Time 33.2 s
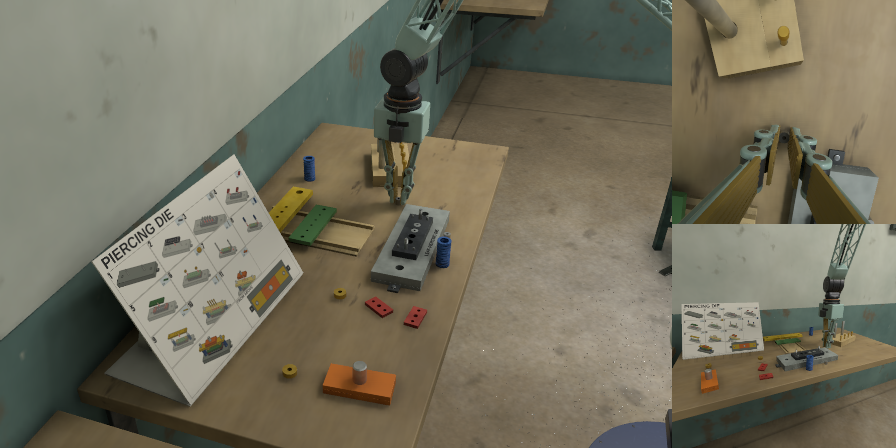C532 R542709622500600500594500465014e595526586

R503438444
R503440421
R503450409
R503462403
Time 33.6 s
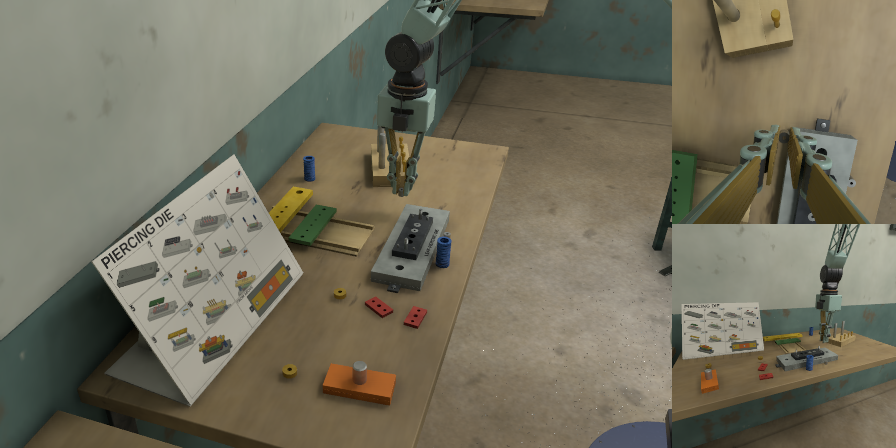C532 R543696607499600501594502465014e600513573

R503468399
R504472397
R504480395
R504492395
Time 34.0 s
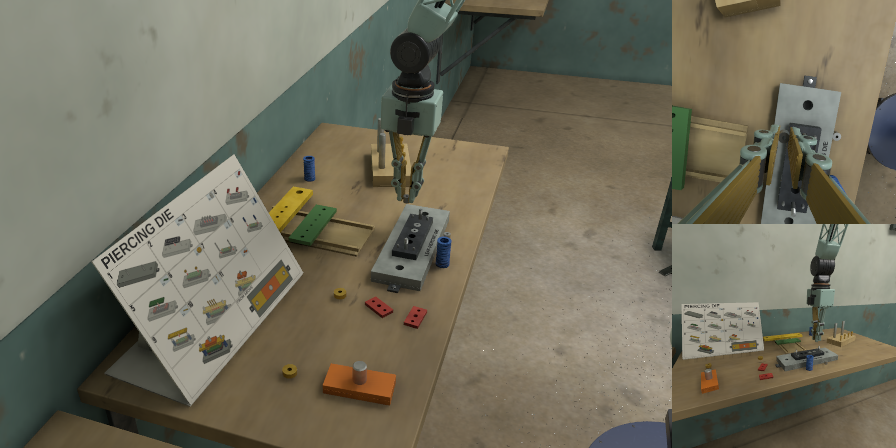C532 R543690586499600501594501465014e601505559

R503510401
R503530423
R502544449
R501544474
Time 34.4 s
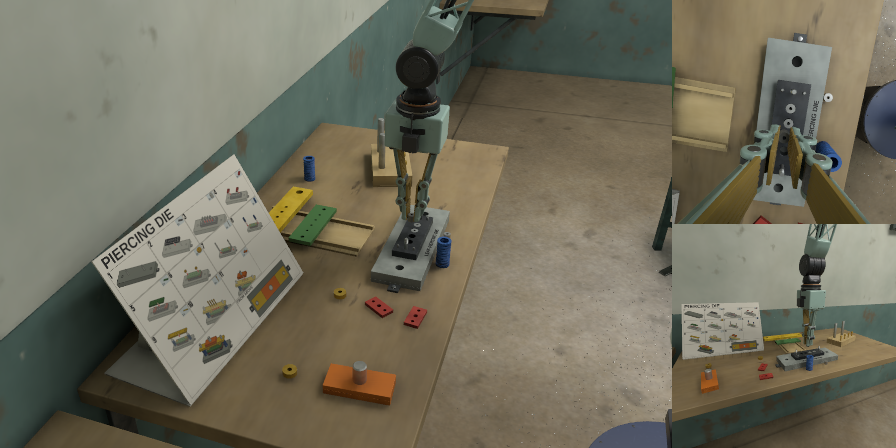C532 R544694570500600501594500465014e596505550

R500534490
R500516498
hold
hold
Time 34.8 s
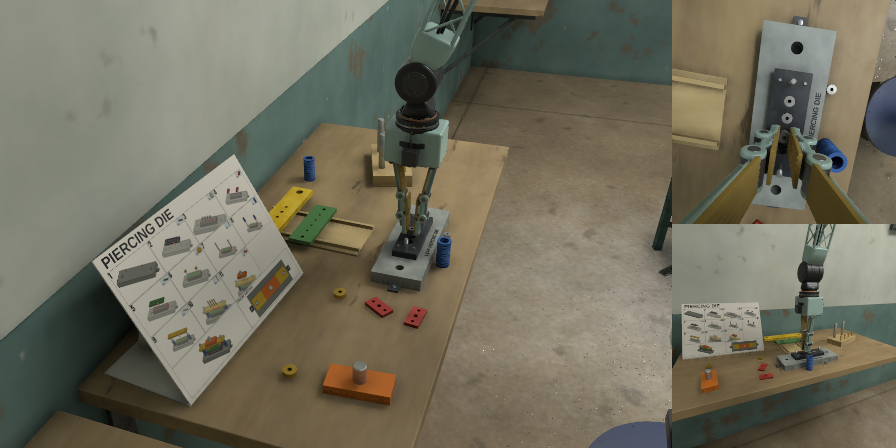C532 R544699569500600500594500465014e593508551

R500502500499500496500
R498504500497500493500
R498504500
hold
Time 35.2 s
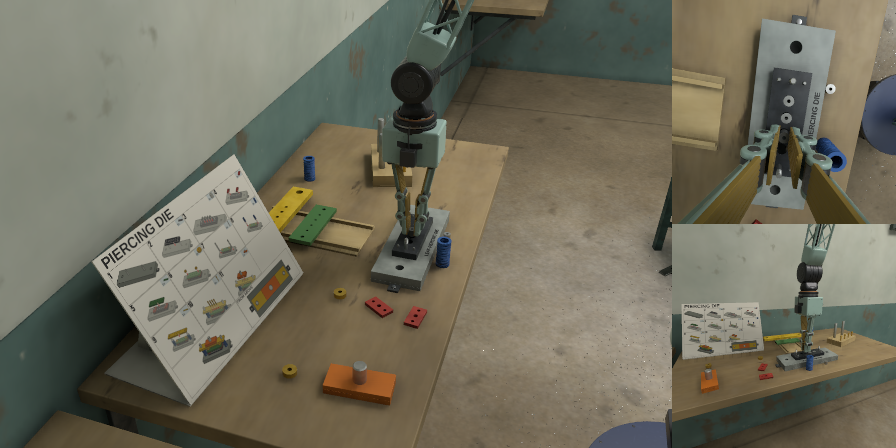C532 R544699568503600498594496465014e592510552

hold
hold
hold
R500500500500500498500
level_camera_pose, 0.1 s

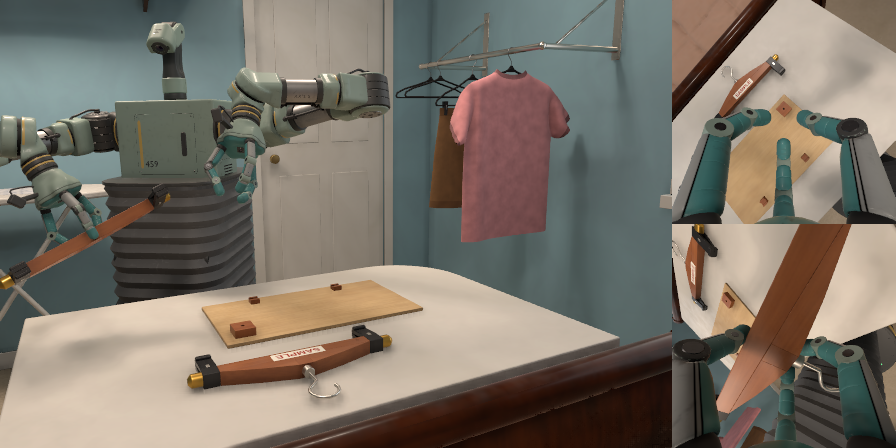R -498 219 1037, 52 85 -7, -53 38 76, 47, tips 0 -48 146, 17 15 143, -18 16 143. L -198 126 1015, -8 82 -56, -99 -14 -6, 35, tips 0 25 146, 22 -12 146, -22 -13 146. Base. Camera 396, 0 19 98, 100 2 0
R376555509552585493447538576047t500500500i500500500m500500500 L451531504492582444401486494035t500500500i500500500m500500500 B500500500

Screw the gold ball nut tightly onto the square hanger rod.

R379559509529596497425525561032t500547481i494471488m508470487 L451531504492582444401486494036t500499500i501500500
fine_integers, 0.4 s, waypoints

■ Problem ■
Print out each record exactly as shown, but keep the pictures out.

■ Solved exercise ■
Time 33.2 s
C532 R542709622500600500594500465014e595526586

R503438444
R503440421
R503450409
R503462403
Time 33.6 s
C532 R543696607499600501594502465014e600513573

R503468399
R504472397
R504480395
R504492395
Time 34.0 s
C532 R543690586499600501594501465014e601505559

R503510401
R503530423
R502544449
R501544474
Time 34.4 s
C532 R544694570500600501594500465014e596505550

R500534490
R500516498
hold
hold
Time 34.8 s
C532 R544699569500600500594500465014e593508551

R500502500499500496500
R498504500497500493500
R498504500
hold
Time 35.2 s
C532 R544699568503600498594496465014e592510552

hold
hold
hold
R500500500500500498500
level_camera_pose, 0.1 s

R -498 219 1037, 52 85 -7, -53 38 76, 47, tips 0 -48 146, 17 15 143, -18 16 143. L -198 126 1015, -8 82 -56, -99 -14 -6, 35, tips 0 25 146, 22 -12 146, -22 -13 146. Base. Camera 396, 0 19 98, 100 2 0
R376555509552585493447538576047t500500500i500500500m500500500 L451531504492582444401486494035t500500500i500500500m500500500 B500500500

Screw the gold ball nut tightly onto the square hanger rod.

R379559509529596497425525561032t500547481i494471488m508470487 L451531504492582444401486494036t500499500i501500500
fine_integers, 0.4 s, waypoints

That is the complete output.